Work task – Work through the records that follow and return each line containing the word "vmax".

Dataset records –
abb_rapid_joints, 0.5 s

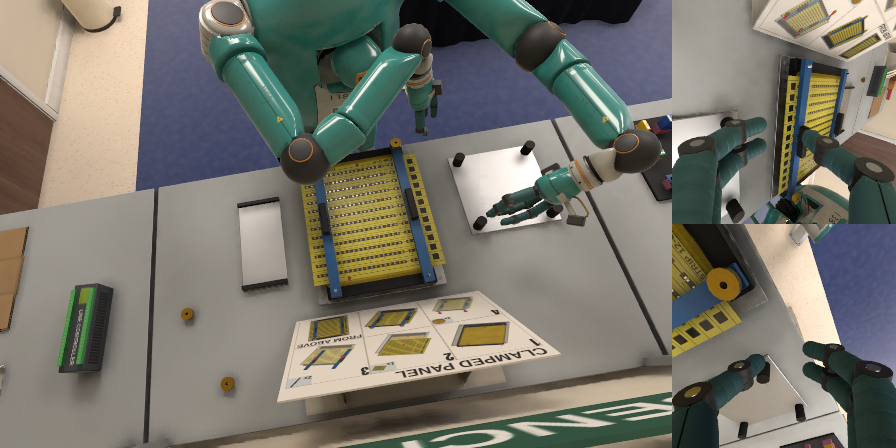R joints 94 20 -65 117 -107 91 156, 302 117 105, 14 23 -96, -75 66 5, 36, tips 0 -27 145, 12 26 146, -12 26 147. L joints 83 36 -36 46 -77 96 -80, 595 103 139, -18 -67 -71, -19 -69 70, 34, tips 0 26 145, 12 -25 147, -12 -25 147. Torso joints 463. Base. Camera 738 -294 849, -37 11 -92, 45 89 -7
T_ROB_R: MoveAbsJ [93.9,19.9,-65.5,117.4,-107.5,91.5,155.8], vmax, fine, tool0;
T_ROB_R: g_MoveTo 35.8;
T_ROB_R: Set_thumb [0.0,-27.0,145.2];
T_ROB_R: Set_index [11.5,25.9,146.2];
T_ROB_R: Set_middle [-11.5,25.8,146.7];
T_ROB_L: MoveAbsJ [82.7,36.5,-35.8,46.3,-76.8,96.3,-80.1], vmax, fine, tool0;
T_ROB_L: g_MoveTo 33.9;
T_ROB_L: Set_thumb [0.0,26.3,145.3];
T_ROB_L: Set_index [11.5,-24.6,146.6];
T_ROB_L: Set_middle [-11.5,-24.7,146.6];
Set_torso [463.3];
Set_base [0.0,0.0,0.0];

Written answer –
T_ROB_R: MoveAbsJ [93.9,19.9,-65.5,117.4,-107.5,91.5,155.8], vmax, fine, tool0;
T_ROB_L: MoveAbsJ [82.7,36.5,-35.8,46.3,-76.8,96.3,-80.1], vmax, fine, tool0;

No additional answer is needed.